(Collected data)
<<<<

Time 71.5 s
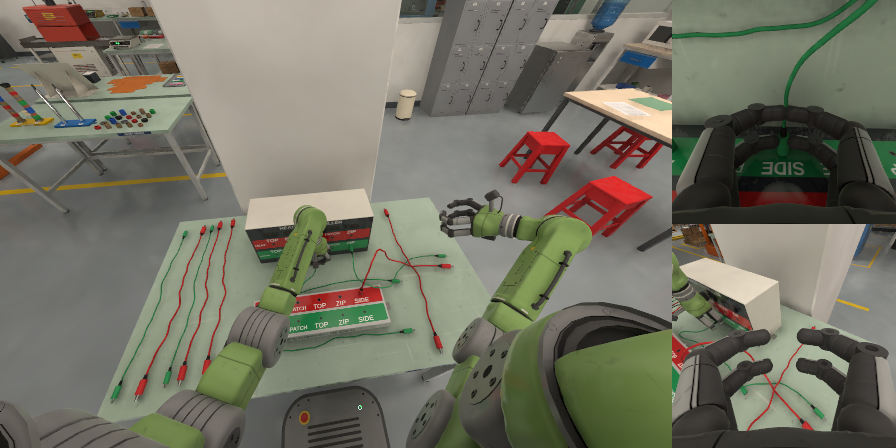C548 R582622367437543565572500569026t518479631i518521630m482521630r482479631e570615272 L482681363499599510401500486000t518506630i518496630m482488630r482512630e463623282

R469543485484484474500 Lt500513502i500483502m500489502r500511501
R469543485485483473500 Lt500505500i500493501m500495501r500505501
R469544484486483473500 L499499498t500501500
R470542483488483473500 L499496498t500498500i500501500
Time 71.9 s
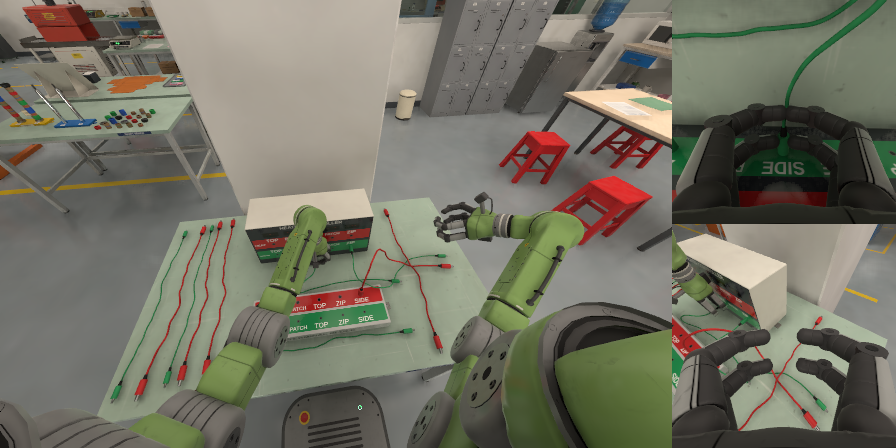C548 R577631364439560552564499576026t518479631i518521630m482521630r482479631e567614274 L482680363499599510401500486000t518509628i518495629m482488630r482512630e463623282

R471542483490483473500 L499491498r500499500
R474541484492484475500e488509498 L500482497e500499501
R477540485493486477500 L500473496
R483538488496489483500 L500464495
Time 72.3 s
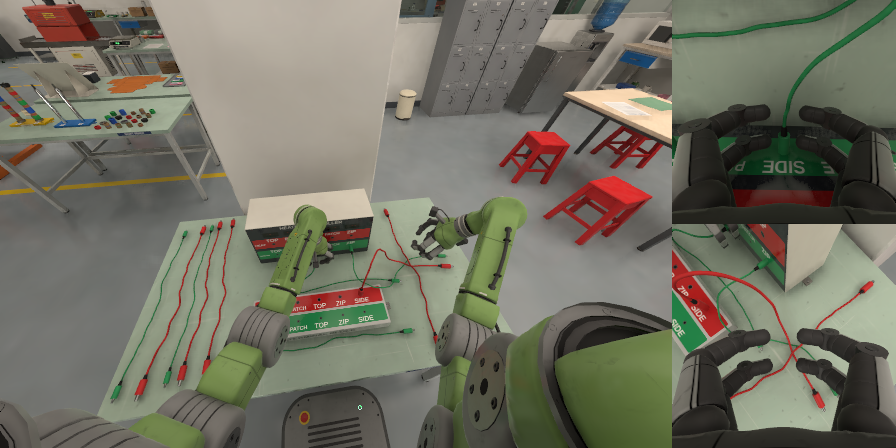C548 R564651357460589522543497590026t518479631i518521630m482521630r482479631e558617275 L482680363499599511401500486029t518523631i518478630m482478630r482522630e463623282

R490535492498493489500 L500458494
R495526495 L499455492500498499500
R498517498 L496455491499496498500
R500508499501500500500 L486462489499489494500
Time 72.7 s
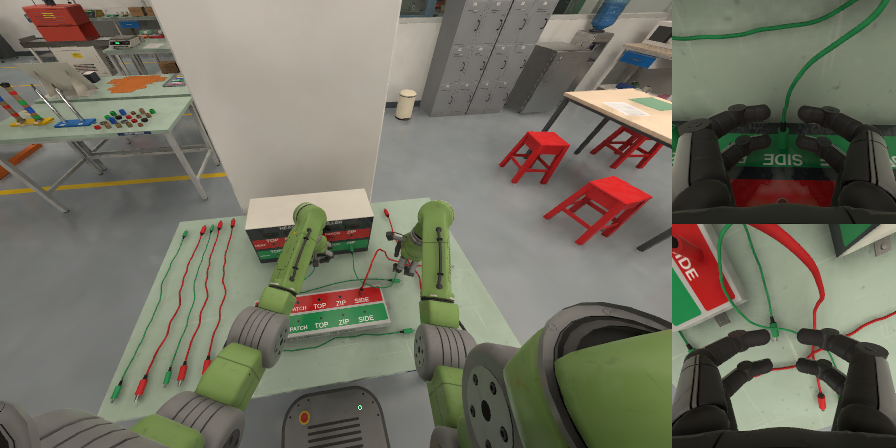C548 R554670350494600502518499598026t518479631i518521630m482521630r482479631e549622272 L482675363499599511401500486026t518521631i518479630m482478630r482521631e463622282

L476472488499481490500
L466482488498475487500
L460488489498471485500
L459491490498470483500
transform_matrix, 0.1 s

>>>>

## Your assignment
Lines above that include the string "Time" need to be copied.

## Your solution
Time 71.5 s
Time 71.9 s
Time 72.3 s
Time 72.7 s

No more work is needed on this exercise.